India to have online process for clinical trials by 2013

In order to improve the process of clinical trail approvals, the Government of India is planning to introduce e-Governance project for clinical trails by 2013. This movement will enable companies from any part of the world to file online applications to seek approval for clinical trials from the Drug Controller General of India (DCGI).

With the help of e-Governance project, companies would be able to send all required information online for filing for clinical trial approval. The DCGI office would then examine the data provided and generate queries. After validating the information given by companies, approvals for these trials would be delivered online. The software would split the information and send relevant data to various departments for clearances. According to the drug quality regulator, it would take about four years to put the system in place and e-governance is expected to be implemented in the country by 2013.

The government also intends to make use of information technology to discourage volunteers to enroll into more than one clinical trial resulting in adverse drug reactions. The government is using a finger printing software available through which clinical trial centres can be interlinked. The companies have asked companies to install the software so that they can enroll first time volunteers and avoid drug.

India launches health management info portal

The Government of India has launched the Health Management Information System (HMIS) portal to convert local health data into real time useful information, management indicators and trends, which could be displayed graphically in the reports.

Launching the portal, Health and Family Welfare Secretary Naresh Dayal said that real time data provided by the web-enabled technologies will strengthen the monitoring and would enable policy makers to make better decisions for public health delivery.

The new system envisages enhancing the information flow at various levels and providing useful and timely inputs for programme development, monitoring and midcourse interventions in the policies.

Recognising the need for an information base, one of the core strategies of the strengthening capacities for data collection, assessment and review for evidence based planning, monitoring and supervision, the Ministry of Health and Family Welfare has established this dedicated portal for all public health related information. The HMIS portal captures data to be collected as per the revised HMIS formats on a web-based system at the District level so that the primary data can be easily aggregated and the information and reports flow quickly to the state head quarters and the Ministry. The system also enables information to be entered for each facility so that MIS reporting can be of a better quality. The application has been developed by the Ministry in technical collaboration with iBILT Technologies who will also be providing maintenance and support to the application for the next five years. The portal will be generating unique intelligence reports using the advanced SAS Data Warehousing platform and explore and establish new linkages and advanced analysis for policy initiatives.

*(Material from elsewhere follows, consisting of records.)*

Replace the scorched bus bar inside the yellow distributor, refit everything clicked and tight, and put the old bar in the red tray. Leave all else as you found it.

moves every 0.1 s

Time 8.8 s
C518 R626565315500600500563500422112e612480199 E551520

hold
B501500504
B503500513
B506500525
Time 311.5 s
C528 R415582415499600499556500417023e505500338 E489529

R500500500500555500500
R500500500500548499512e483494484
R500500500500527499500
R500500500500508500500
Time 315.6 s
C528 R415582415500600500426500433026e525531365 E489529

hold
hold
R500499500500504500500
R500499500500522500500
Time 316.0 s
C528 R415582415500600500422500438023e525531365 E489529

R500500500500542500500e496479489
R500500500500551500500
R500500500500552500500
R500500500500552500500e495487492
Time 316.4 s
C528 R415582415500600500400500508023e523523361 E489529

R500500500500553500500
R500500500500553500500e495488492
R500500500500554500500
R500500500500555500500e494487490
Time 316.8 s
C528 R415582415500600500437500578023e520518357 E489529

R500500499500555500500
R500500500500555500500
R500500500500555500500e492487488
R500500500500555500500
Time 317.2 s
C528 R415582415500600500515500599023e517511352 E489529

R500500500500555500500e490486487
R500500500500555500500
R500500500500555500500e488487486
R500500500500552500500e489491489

Telemedicine could solve India’s healthcare woes says UN official

With the growing cost of healthcare becoming a major headache for governments across the world, telemedicine could provide a solution to India and other countries grappling with the problem. Listing the advantages of telemedicine, Alice Lee, the chief of the UN programme on space applications said that developed countries too were now relying on telemedicine.

“In Germany, officials expect to save 300 euros (INR 19,000) on each patient through telemedicine. In the US, specialists are not able to reach the patients residing in rural areas and telemedicine has been effective in such cases,” said Lee. Telemedicine uses satellite technology to establish link between a doctor and patient and is one of the thematic areas of sustainable applications of space technology. It ensures that right medication reaches the patient at a much lower cost.  Lee said that in India, the need for telemedicine could be gauged from the fact that nearly 85 per cent of doctors reside in urban areas, while a significant number of patients are from the rural areas. In India in the next 2-3 years, “we plan to connect 512 hospitals with telemedicine facility,” Lee said.